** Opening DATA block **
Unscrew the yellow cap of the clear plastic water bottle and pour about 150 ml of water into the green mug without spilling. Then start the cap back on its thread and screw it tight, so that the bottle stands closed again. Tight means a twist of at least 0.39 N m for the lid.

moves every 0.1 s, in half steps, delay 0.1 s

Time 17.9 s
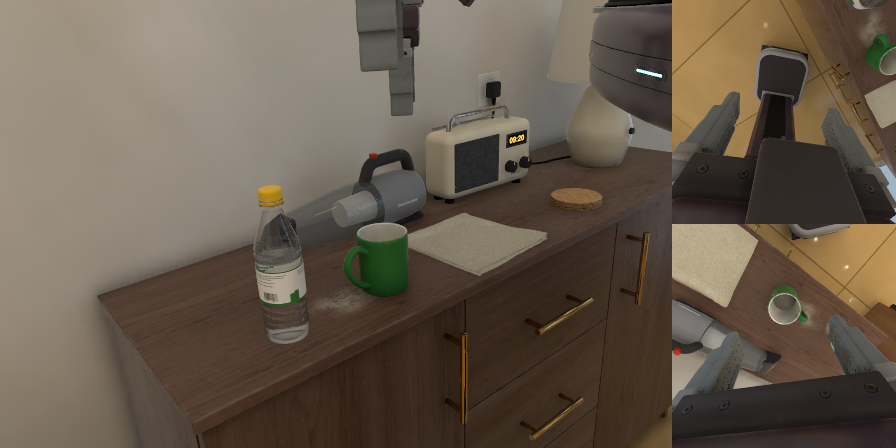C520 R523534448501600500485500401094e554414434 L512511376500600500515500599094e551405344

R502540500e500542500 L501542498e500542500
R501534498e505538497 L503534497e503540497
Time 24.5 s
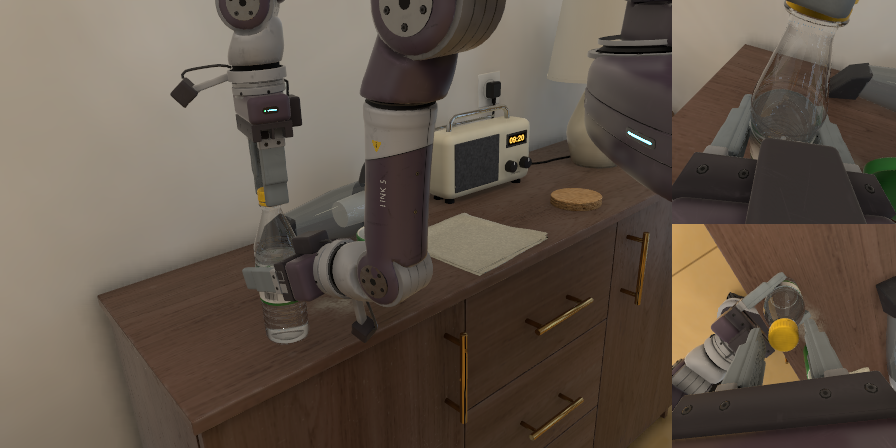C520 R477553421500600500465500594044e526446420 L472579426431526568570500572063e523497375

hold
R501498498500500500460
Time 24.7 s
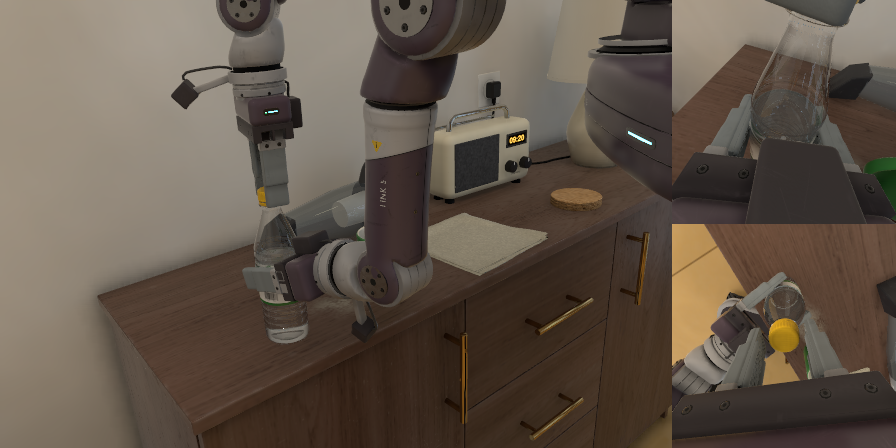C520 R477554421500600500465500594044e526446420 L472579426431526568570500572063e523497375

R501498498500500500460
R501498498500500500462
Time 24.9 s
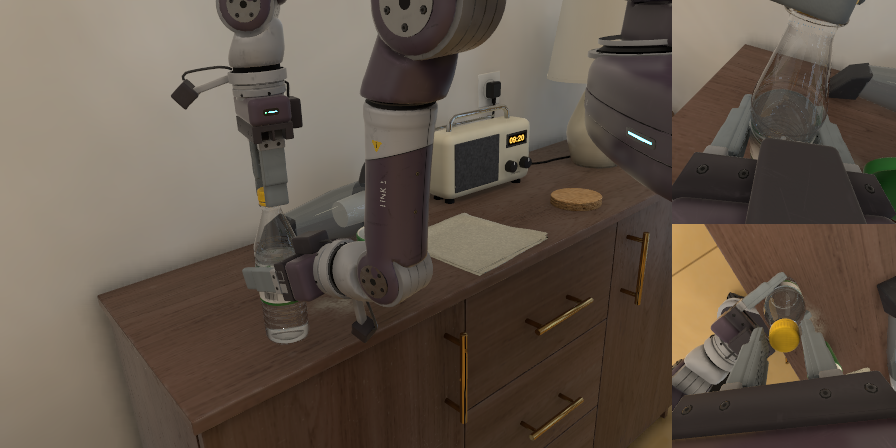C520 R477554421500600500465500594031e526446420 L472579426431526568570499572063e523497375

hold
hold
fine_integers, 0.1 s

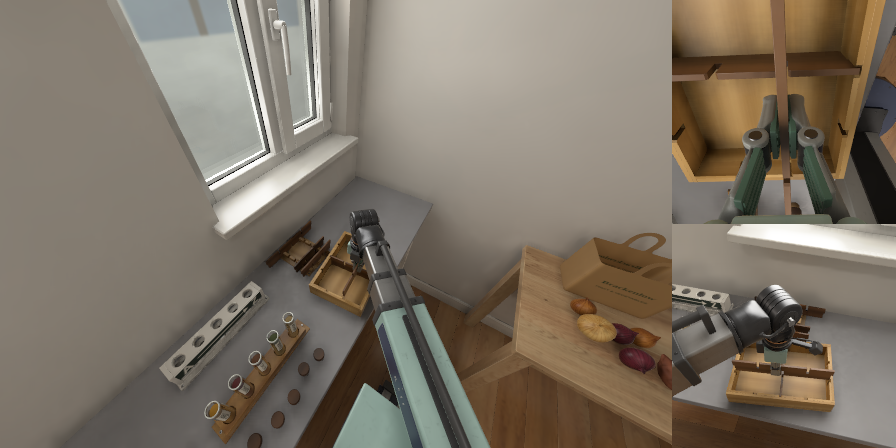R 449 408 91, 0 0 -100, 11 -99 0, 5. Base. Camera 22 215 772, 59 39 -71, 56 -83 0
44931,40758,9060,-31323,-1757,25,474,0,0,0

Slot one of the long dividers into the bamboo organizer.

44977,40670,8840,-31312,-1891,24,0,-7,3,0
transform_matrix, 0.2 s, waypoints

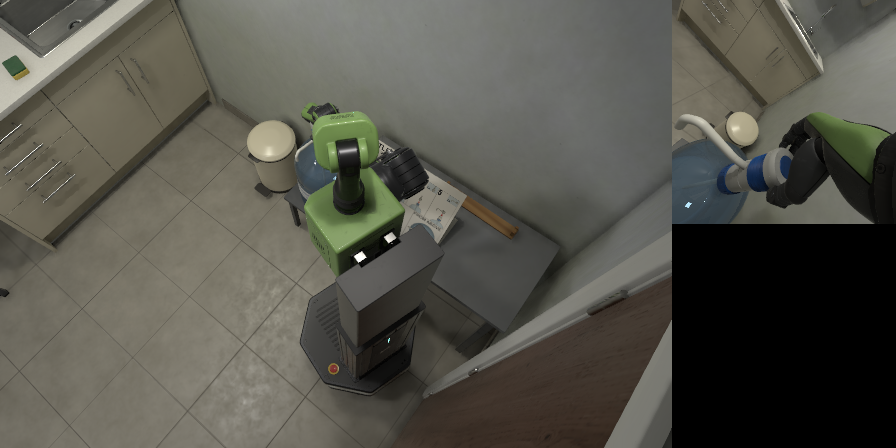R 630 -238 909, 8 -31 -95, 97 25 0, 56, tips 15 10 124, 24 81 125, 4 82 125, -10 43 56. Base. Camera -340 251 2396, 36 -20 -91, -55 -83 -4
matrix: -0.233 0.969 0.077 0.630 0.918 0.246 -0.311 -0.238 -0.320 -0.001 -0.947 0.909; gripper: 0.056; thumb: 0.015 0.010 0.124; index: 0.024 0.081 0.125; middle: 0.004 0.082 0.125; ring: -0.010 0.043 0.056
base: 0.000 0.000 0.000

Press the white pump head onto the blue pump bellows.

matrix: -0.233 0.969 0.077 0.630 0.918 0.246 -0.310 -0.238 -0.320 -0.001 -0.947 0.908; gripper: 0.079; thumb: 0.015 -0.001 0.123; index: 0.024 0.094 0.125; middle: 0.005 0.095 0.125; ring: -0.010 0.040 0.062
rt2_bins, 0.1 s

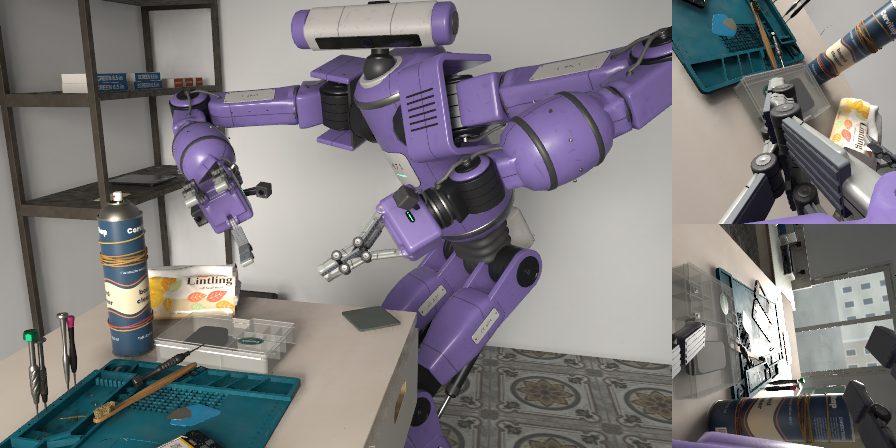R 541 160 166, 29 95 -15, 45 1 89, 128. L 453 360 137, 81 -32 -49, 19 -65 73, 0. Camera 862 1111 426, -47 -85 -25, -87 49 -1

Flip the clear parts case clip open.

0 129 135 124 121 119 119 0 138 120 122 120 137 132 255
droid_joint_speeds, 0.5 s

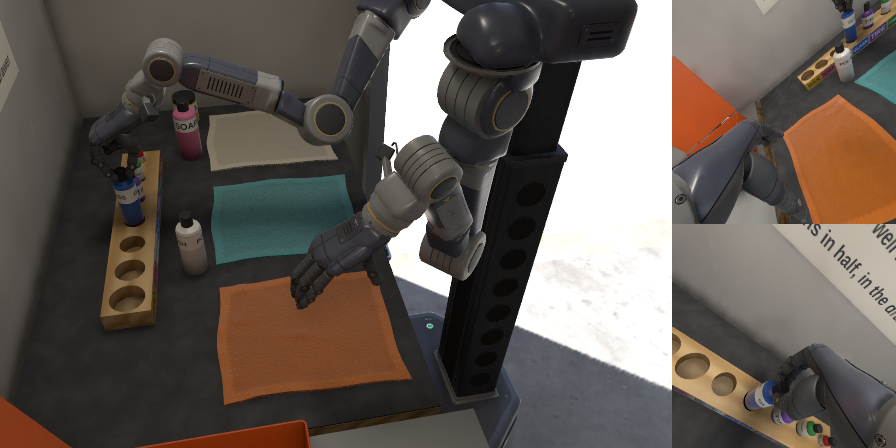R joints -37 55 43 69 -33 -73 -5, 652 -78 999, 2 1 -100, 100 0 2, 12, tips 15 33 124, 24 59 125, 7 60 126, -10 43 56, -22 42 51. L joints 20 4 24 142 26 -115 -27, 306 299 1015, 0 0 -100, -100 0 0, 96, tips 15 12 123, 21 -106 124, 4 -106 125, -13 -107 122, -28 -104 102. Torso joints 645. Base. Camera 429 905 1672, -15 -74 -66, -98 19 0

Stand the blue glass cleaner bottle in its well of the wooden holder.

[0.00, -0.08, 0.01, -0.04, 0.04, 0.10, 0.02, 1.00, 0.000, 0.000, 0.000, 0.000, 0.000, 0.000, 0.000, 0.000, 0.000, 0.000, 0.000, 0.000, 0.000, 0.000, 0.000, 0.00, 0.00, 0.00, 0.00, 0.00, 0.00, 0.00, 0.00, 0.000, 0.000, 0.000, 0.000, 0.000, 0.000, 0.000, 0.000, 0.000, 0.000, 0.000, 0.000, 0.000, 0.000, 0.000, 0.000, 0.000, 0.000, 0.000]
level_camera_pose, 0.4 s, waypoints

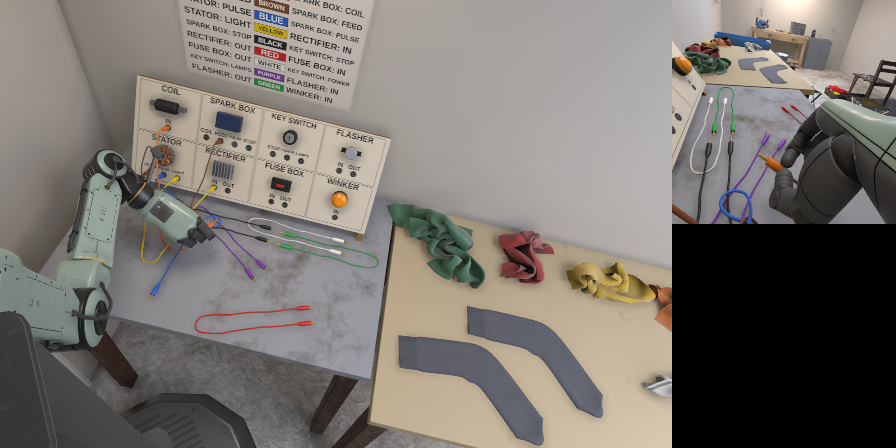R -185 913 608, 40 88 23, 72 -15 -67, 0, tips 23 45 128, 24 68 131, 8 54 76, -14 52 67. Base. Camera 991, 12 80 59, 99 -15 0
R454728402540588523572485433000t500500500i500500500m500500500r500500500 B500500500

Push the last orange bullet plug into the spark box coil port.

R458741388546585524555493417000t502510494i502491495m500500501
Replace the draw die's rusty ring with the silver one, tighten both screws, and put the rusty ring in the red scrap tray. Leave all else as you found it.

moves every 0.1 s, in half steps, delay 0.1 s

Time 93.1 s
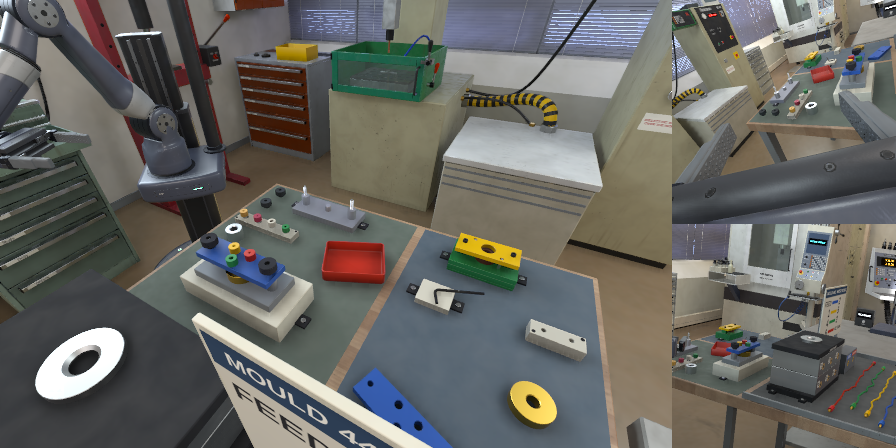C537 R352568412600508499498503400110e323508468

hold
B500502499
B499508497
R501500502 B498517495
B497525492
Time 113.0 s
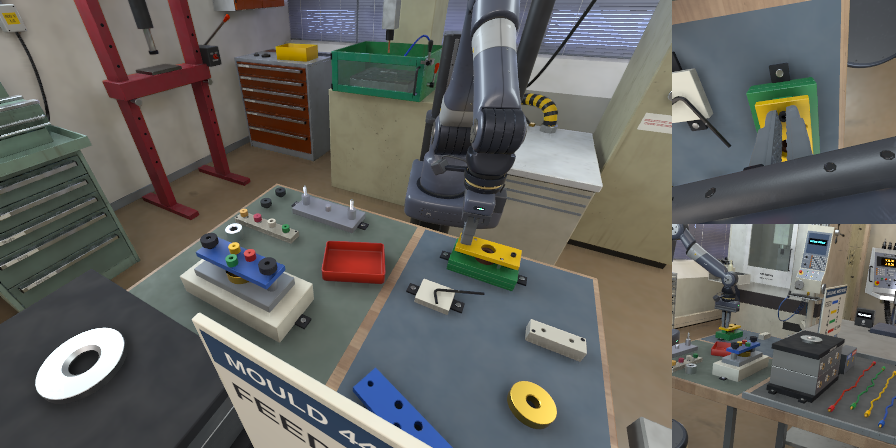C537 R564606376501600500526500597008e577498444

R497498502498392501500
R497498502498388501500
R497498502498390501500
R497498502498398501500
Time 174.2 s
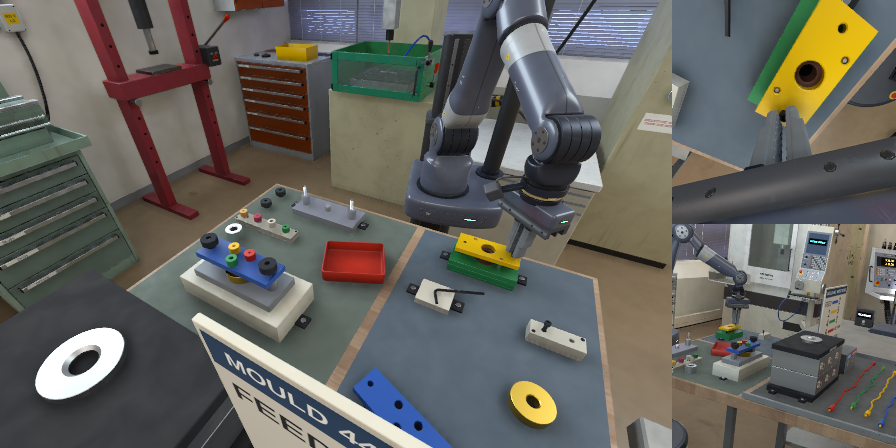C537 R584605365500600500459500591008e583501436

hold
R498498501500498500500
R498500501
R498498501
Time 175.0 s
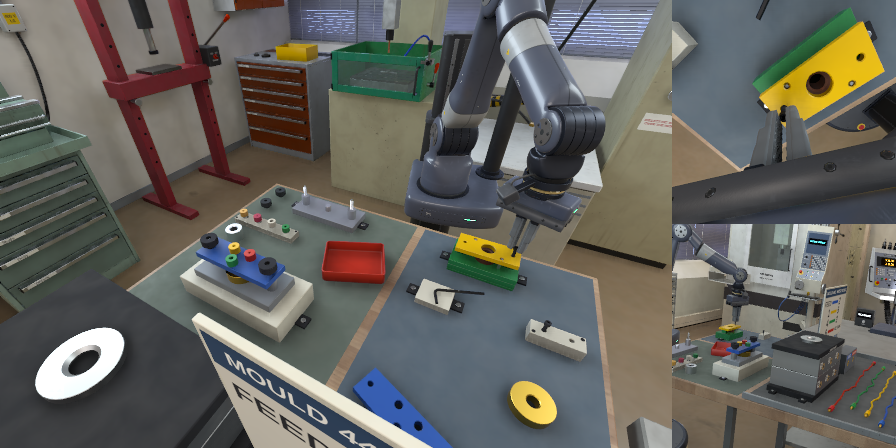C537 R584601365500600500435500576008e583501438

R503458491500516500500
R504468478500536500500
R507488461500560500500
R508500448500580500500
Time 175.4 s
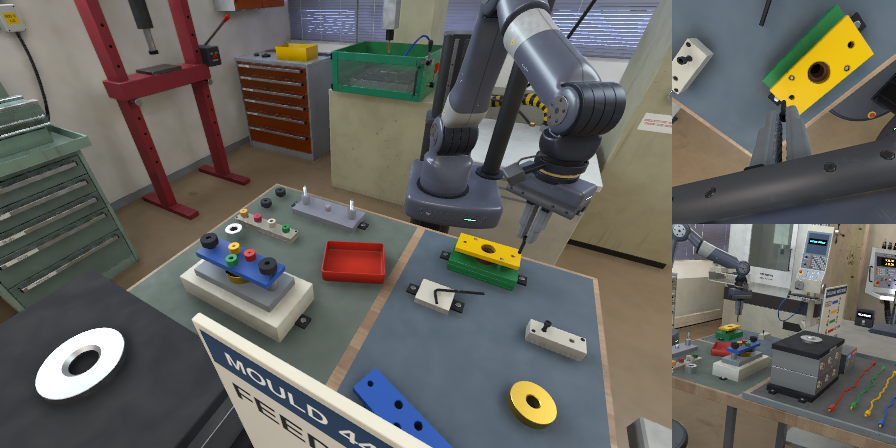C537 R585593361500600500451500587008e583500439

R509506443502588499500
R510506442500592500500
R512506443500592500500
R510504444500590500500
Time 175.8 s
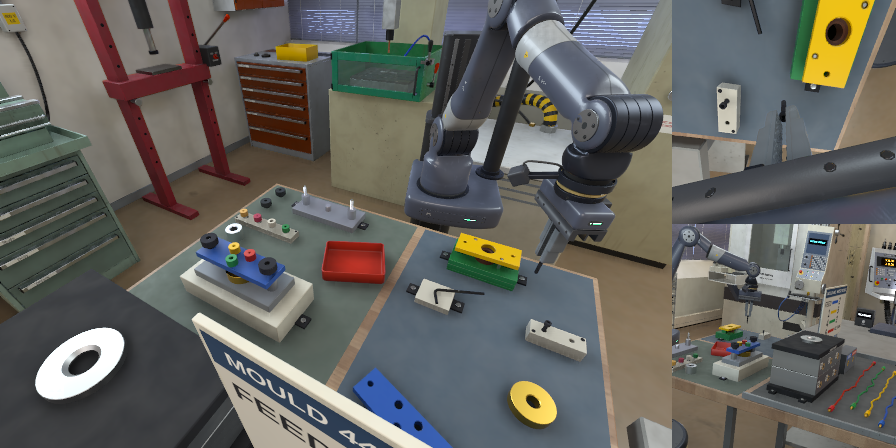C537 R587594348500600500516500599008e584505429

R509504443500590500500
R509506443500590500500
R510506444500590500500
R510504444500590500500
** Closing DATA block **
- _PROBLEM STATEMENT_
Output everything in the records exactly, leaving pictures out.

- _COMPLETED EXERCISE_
Unscrew the yellow cap of the clear plastic water bottle and pour about 150 ml of water into the green mug without spilling. Then start the cap back on its thread and screw it tight, so that the bottle stands closed again. Tight means a twist of at least 0.39 N m for the lid.

moves every 0.1 s, in half steps, delay 0.1 s

Time 17.9 s
C520 R523534448501600500485500401094e554414434 L512511376500600500515500599094e551405344

R502540500e500542500 L501542498e500542500
R501534498e505538497 L503534497e503540497
Time 24.5 s
C520 R477553421500600500465500594044e526446420 L472579426431526568570500572063e523497375

hold
R501498498500500500460
Time 24.7 s
C520 R477554421500600500465500594044e526446420 L472579426431526568570500572063e523497375

R501498498500500500460
R501498498500500500462
Time 24.9 s
C520 R477554421500600500465500594031e526446420 L472579426431526568570499572063e523497375

hold
hold
fine_integers, 0.1 s

R 449 408 91, 0 0 -100, 11 -99 0, 5. Base. Camera 22 215 772, 59 39 -71, 56 -83 0
44931,40758,9060,-31323,-1757,25,474,0,0,0

Slot one of the long dividers into the bamboo organizer.

44977,40670,8840,-31312,-1891,24,0,-7,3,0
transform_matrix, 0.2 s, waypoints

R 630 -238 909, 8 -31 -95, 97 25 0, 56, tips 15 10 124, 24 81 125, 4 82 125, -10 43 56. Base. Camera -340 251 2396, 36 -20 -91, -55 -83 -4
matrix: -0.233 0.969 0.077 0.630 0.918 0.246 -0.311 -0.238 -0.320 -0.001 -0.947 0.909; gripper: 0.056; thumb: 0.015 0.010 0.124; index: 0.024 0.081 0.125; middle: 0.004 0.082 0.125; ring: -0.010 0.043 0.056
base: 0.000 0.000 0.000

Press the white pump head onto the blue pump bellows.

matrix: -0.233 0.969 0.077 0.630 0.918 0.246 -0.310 -0.238 -0.320 -0.001 -0.947 0.908; gripper: 0.079; thumb: 0.015 -0.001 0.123; index: 0.024 0.094 0.125; middle: 0.005 0.095 0.125; ring: -0.010 0.040 0.062
rt2_bins, 0.1 s

R 541 160 166, 29 95 -15, 45 1 89, 128. L 453 360 137, 81 -32 -49, 19 -65 73, 0. Camera 862 1111 426, -47 -85 -25, -87 49 -1

Flip the clear parts case clip open.

0 129 135 124 121 119 119 0 138 120 122 120 137 132 255
droid_joint_speeds, 0.5 s

R joints -37 55 43 69 -33 -73 -5, 652 -78 999, 2 1 -100, 100 0 2, 12, tips 15 33 124, 24 59 125, 7 60 126, -10 43 56, -22 42 51. L joints 20 4 24 142 26 -115 -27, 306 299 1015, 0 0 -100, -100 0 0, 96, tips 15 12 123, 21 -106 124, 4 -106 125, -13 -107 122, -28 -104 102. Torso joints 645. Base. Camera 429 905 1672, -15 -74 -66, -98 19 0

Stand the blue glass cleaner bottle in its well of the wooden holder.

[0.00, -0.08, 0.01, -0.04, 0.04, 0.10, 0.02, 1.00, 0.000, 0.000, 0.000, 0.000, 0.000, 0.000, 0.000, 0.000, 0.000, 0.000, 0.000, 0.000, 0.000, 0.000, 0.000, 0.00, 0.00, 0.00, 0.00, 0.00, 0.00, 0.00, 0.00, 0.000, 0.000, 0.000, 0.000, 0.000, 0.000, 0.000, 0.000, 0.000, 0.000, 0.000, 0.000, 0.000, 0.000, 0.000, 0.000, 0.000, 0.000, 0.000]
level_camera_pose, 0.4 s, waypoints

R -185 913 608, 40 88 23, 72 -15 -67, 0, tips 23 45 128, 24 68 131, 8 54 76, -14 52 67. Base. Camera 991, 12 80 59, 99 -15 0
R454728402540588523572485433000t500500500i500500500m500500500r500500500 B500500500

Push the last orange bullet plug into the spark box coil port.

R458741388546585524555493417000t502510494i502491495m500500501
Replace the draw die's rusty ring with the silver one, tighten both screws, and put the rusty ring in the red scrap tray. Leave all else as you found it.

moves every 0.1 s, in half steps, delay 0.1 s

Time 93.1 s
C537 R352568412600508499498503400110e323508468

hold
B500502499
B499508497
R501500502 B498517495
B497525492
Time 113.0 s
C537 R564606376501600500526500597008e577498444

R497498502498392501500
R497498502498388501500
R497498502498390501500
R497498502498398501500
Time 174.2 s
C537 R584605365500600500459500591008e583501436

hold
R498498501500498500500
R498500501
R498498501
Time 175.0 s
C537 R584601365500600500435500576008e583501438

R503458491500516500500
R504468478500536500500
R507488461500560500500
R508500448500580500500
Time 175.4 s
C537 R585593361500600500451500587008e583500439

R509506443502588499500
R510506442500592500500
R512506443500592500500
R510504444500590500500
Time 175.8 s
C537 R587594348500600500516500599008e584505429

R509504443500590500500
R509506443500590500500
R510506444500590500500
R510504444500590500500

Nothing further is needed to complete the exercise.